A Report on Non-Ionizing Radiation

WiFi: Microwave News Article Archive (2004 - )

September 20, 2023

“Effect of WiFi Signal Exposure in Utero and Early Life on Neurodevelopment and Behaviors of Rats,” Environmental Science and Pollution Research, August 10, 2023.

“Prenatal WiFi exposure increased the body weight, improved the spatial memory, and learning function and induced behavioral hyperactivity of male rats.” From China.

January 4, 2023

“WiFi Related RF EMFs Promote Transposable Element Dysregulation and Genomic Instability in Drosophila melanogaster,Cells, December 13, 2022. Experiments with fruit flies exposed to 2.4 GHz WiFi radiation at an SAR of only 0.06 W/Kg point to non-thermal genotoxic effects. Implications for genomic stability, neurodegeneration and tumorigenesis unresolved. From Italy. Open access.

January 1, 2016

In August 2014, the Centers for Disease Control (CDC) issued and then rescinded precautionary advice on the use of cell phones. See our story, “CDC Calls for Caution on Cell Phones, Then Gets Cold Feet.”

Today,* Danny Hakim, an investigative reporter at the New York Times, has published a behind-the-scenes look at what was going on at the time, based on more than 500 pages of CDC internal documents, including e-mails, together with follow-up interviews. His story,...

March 20, 2015

The New York Times went into damage control mode yesterday after Nick Bilton, a tech columnist and a rising star at the newspaper, suggested that precaution is the best approach to the use of cell phones and wearable electronics.

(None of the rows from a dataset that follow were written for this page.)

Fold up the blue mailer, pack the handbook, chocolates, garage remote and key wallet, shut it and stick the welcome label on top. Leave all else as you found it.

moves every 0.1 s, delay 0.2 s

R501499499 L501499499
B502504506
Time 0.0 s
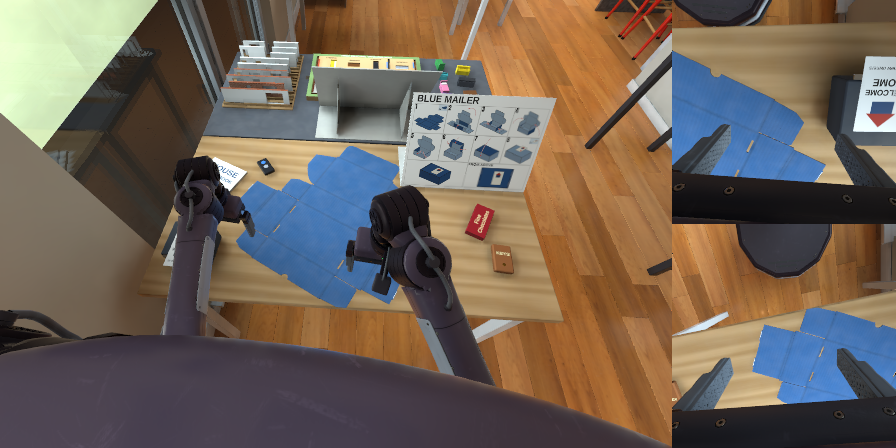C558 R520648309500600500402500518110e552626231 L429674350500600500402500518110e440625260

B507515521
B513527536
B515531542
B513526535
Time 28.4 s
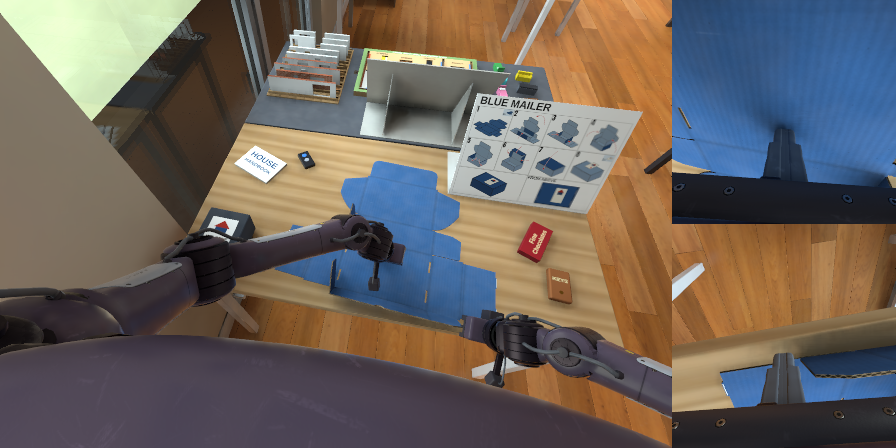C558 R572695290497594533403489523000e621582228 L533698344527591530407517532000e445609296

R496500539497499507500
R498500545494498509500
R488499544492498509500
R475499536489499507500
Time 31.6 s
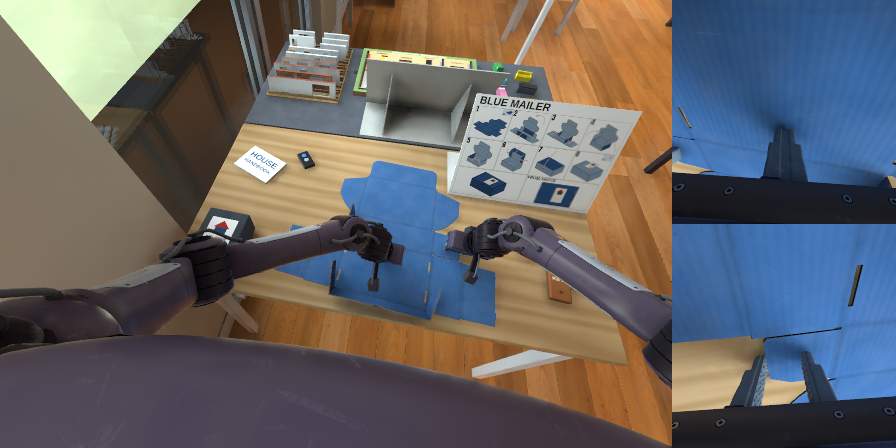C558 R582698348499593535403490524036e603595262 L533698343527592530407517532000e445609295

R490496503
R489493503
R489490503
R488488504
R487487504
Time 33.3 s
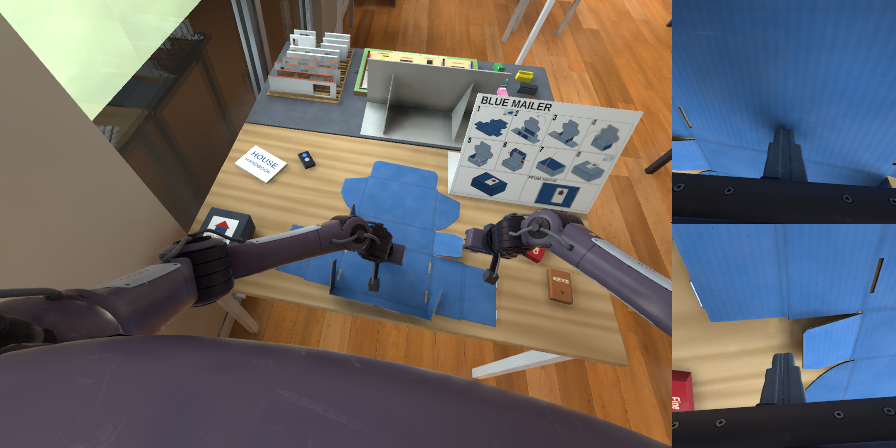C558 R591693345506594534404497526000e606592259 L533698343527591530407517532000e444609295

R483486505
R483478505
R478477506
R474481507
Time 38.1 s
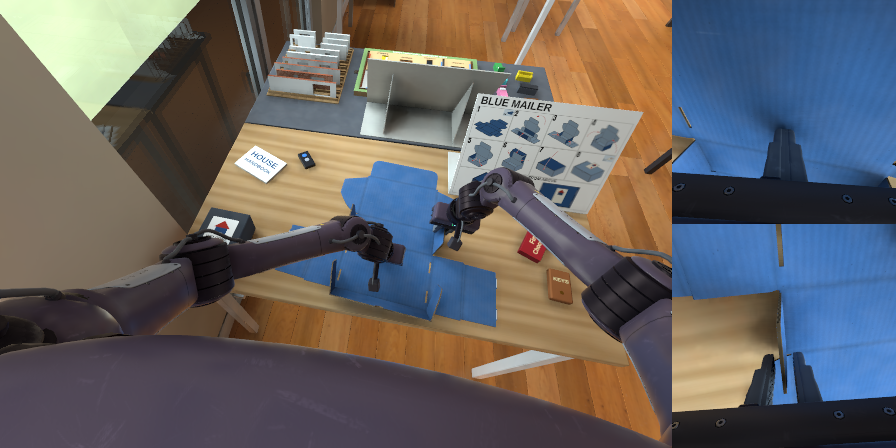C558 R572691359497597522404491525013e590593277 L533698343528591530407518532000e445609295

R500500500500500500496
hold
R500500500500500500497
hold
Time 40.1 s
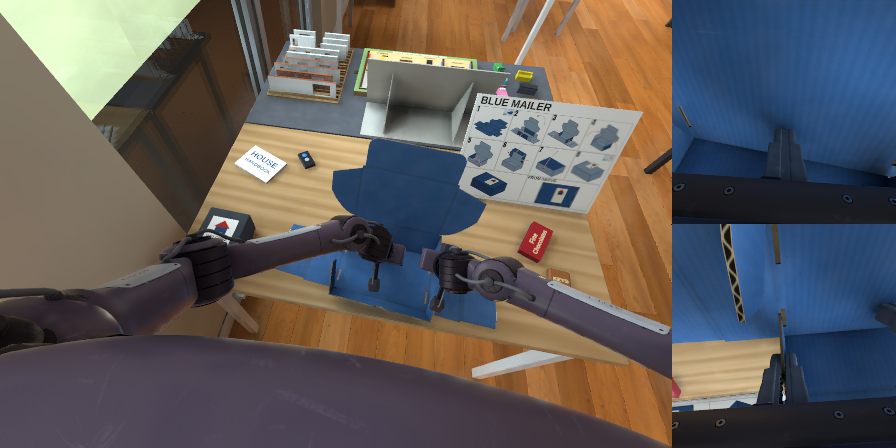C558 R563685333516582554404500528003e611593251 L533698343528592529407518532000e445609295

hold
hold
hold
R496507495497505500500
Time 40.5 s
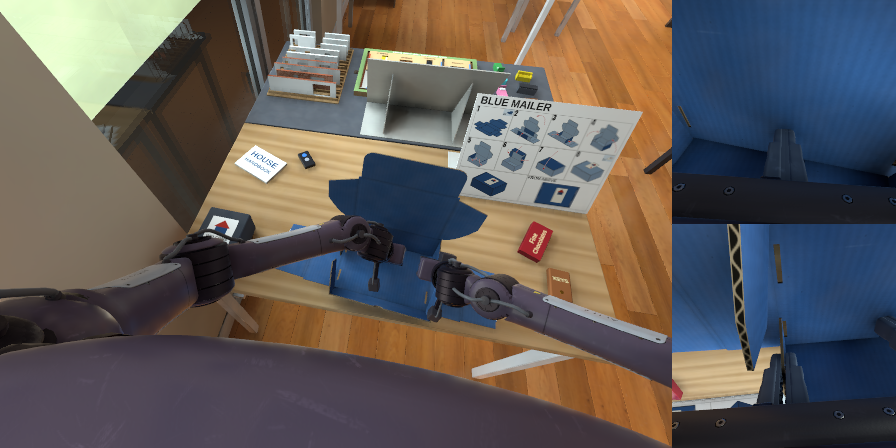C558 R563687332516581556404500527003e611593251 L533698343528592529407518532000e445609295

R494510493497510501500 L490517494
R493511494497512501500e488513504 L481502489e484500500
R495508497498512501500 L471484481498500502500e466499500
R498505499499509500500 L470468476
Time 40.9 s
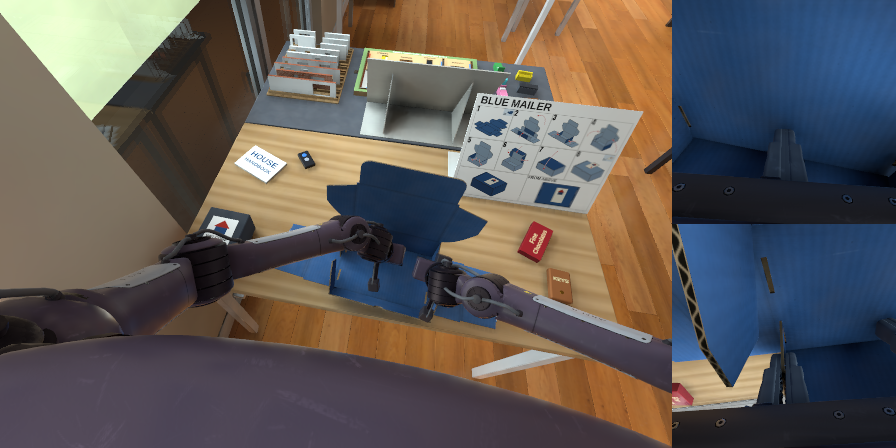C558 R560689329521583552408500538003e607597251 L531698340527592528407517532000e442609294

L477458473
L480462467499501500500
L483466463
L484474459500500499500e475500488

No sooner had Bilton’s column hit print than Margaret Sullivan, the Times’ Public Editor, chastised Bilton for his naive analysis. (It was posted on the Web a day earlier.) Sullivan targeted the lack of “sophisticated evaluation of serious research.”

October 11, 2014

“Electric Blues: Rare Allergy Drives Tech Guru into Seclusion,” The Gleaner (Jamaica), October 11, 2014.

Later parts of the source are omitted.